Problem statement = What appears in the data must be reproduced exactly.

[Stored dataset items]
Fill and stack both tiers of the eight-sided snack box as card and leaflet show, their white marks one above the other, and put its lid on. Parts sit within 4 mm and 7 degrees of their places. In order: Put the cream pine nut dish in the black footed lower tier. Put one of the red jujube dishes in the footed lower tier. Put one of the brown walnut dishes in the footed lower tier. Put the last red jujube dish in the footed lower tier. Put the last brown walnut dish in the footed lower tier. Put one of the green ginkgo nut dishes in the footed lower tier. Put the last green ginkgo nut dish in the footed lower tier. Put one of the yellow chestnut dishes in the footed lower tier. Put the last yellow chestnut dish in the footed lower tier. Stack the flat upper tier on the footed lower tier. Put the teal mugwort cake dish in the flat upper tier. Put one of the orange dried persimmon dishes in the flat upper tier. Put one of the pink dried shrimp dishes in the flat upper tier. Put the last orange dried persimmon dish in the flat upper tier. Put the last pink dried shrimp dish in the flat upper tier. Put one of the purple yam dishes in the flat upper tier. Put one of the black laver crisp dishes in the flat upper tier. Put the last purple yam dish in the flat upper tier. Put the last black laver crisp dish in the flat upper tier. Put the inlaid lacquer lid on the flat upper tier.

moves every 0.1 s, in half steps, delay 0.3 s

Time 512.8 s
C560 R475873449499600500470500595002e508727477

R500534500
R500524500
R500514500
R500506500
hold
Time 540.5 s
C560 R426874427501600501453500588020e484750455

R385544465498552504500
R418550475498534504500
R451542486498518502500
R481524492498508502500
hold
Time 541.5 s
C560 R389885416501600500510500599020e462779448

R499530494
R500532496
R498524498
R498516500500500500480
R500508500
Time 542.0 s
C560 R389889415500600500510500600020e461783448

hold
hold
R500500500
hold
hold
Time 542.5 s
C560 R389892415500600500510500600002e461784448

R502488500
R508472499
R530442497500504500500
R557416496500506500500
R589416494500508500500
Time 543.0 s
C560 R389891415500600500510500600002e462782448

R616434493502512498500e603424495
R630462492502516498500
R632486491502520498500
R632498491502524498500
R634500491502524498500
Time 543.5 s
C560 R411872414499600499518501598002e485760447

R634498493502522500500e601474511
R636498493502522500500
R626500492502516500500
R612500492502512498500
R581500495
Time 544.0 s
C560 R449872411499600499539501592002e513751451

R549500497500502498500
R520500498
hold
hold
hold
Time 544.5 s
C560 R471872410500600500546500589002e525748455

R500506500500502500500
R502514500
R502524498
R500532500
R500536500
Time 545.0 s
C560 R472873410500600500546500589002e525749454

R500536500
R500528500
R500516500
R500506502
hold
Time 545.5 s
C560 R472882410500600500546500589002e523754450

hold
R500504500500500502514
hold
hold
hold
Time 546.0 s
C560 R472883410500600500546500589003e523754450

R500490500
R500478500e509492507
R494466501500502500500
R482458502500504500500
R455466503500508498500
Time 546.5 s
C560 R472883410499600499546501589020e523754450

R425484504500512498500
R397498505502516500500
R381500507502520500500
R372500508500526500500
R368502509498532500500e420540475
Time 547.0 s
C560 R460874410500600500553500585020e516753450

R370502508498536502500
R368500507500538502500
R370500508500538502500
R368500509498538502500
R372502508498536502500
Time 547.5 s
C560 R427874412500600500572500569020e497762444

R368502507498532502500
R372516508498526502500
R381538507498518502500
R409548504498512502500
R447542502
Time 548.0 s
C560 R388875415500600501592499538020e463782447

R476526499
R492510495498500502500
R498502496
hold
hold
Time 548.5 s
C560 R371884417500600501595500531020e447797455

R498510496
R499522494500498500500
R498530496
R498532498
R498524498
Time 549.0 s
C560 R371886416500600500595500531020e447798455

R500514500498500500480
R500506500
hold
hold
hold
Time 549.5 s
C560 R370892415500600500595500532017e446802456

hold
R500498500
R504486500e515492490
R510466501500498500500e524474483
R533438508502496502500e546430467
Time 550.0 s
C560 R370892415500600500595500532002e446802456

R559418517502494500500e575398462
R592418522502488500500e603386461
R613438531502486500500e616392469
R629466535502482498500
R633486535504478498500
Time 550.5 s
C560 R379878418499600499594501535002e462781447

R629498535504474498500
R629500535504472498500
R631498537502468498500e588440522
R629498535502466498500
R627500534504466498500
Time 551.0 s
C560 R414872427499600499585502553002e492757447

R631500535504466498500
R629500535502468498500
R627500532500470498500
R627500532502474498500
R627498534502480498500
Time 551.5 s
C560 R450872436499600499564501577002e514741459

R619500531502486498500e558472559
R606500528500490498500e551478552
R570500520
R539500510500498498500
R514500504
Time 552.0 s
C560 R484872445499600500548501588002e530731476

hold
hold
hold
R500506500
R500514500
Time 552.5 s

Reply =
Fill and stack both tiers of the eight-sided snack box as card and leaflet show, their white marks one above the other, and put its lid on. Parts sit within 4 mm and 7 degrees of their places. In order: Put the cream pine nut dish in the black footed lower tier. Put one of the red jujube dishes in the footed lower tier. Put one of the brown walnut dishes in the footed lower tier. Put the last red jujube dish in the footed lower tier. Put the last brown walnut dish in the footed lower tier. Put one of the green ginkgo nut dishes in the footed lower tier. Put the last green ginkgo nut dish in the footed lower tier. Put one of the yellow chestnut dishes in the footed lower tier. Put the last yellow chestnut dish in the footed lower tier. Stack the flat upper tier on the footed lower tier. Put the teal mugwort cake dish in the flat upper tier. Put one of the orange dried persimmon dishes in the flat upper tier. Put one of the pink dried shrimp dishes in the flat upper tier. Put the last orange dried persimmon dish in the flat upper tier. Put the last pink dried shrimp dish in the flat upper tier. Put one of the purple yam dishes in the flat upper tier. Put one of the black laver crisp dishes in the flat upper tier. Put the last purple yam dish in the flat upper tier. Put the last black laver crisp dish in the flat upper tier. Put the inlaid lacquer lid on the flat upper tier.

moves every 0.1 s, in half steps, delay 0.3 s

Time 512.8 s
C560 R475873449499600500470500595002e508727477

R500534500
R500524500
R500514500
R500506500
hold
Time 540.5 s
C560 R426874427501600501453500588020e484750455

R385544465498552504500
R418550475498534504500
R451542486498518502500
R481524492498508502500
hold
Time 541.5 s
C560 R389885416501600500510500599020e462779448

R499530494
R500532496
R498524498
R498516500500500500480
R500508500
Time 542.0 s
C560 R389889415500600500510500600020e461783448

hold
hold
R500500500
hold
hold
Time 542.5 s
C560 R389892415500600500510500600002e461784448

R502488500
R508472499
R530442497500504500500
R557416496500506500500
R589416494500508500500
Time 543.0 s
C560 R389891415500600500510500600002e462782448

R616434493502512498500e603424495
R630462492502516498500
R632486491502520498500
R632498491502524498500
R634500491502524498500
Time 543.5 s
C560 R411872414499600499518501598002e485760447

R634498493502522500500e601474511
R636498493502522500500
R626500492502516500500
R612500492502512498500
R581500495
Time 544.0 s
C560 R449872411499600499539501592002e513751451

R549500497500502498500
R520500498
hold
hold
hold
Time 544.5 s
C560 R471872410500600500546500589002e525748455

R500506500500502500500
R502514500
R502524498
R500532500
R500536500
Time 545.0 s
C560 R472873410500600500546500589002e525749454

R500536500
R500528500
R500516500
R500506502
hold
Time 545.5 s
C560 R472882410500600500546500589002e523754450

hold
R500504500500500502514
hold
hold
hold
Time 546.0 s
C560 R472883410500600500546500589003e523754450

R500490500
R500478500e509492507
R494466501500502500500
R482458502500504500500
R455466503500508498500
Time 546.5 s
C560 R472883410499600499546501589020e523754450

R425484504500512498500
R397498505502516500500
R381500507502520500500
R372500508500526500500
R368502509498532500500e420540475
Time 547.0 s
C560 R460874410500600500553500585020e516753450

R370502508498536502500
R368500507500538502500
R370500508500538502500
R368500509498538502500
R372502508498536502500
Time 547.5 s
C560 R427874412500600500572500569020e497762444

R368502507498532502500
R372516508498526502500
R381538507498518502500
R409548504498512502500
R447542502
Time 548.0 s
C560 R388875415500600501592499538020e463782447

R476526499
R492510495498500502500
R498502496
hold
hold
Time 548.5 s
C560 R371884417500600501595500531020e447797455

R498510496
R499522494500498500500
R498530496
R498532498
R498524498
Time 549.0 s
C560 R371886416500600500595500531020e447798455

R500514500498500500480
R500506500
hold
hold
hold
Time 549.5 s
C560 R370892415500600500595500532017e446802456

hold
R500498500
R504486500e515492490
R510466501500498500500e524474483
R533438508502496502500e546430467
Time 550.0 s
C560 R370892415500600500595500532002e446802456

R559418517502494500500e575398462
R592418522502488500500e603386461
R613438531502486500500e616392469
R629466535502482498500
R633486535504478498500
Time 550.5 s
C560 R379878418499600499594501535002e462781447

R629498535504474498500
R629500535504472498500
R631498537502468498500e588440522
R629498535502466498500
R627500534504466498500
Time 551.0 s
C560 R414872427499600499585502553002e492757447

R631500535504466498500
R629500535502468498500
R627500532500470498500
R627500532502474498500
R627498534502480498500
Time 551.5 s
C560 R450872436499600499564501577002e514741459

R619500531502486498500e558472559
R606500528500490498500e551478552
R570500520
R539500510500498498500
R514500504
Time 552.0 s
C560 R484872445499600500548501588002e530731476

hold
hold
hold
R500506500
R500514500
Time 552.5 s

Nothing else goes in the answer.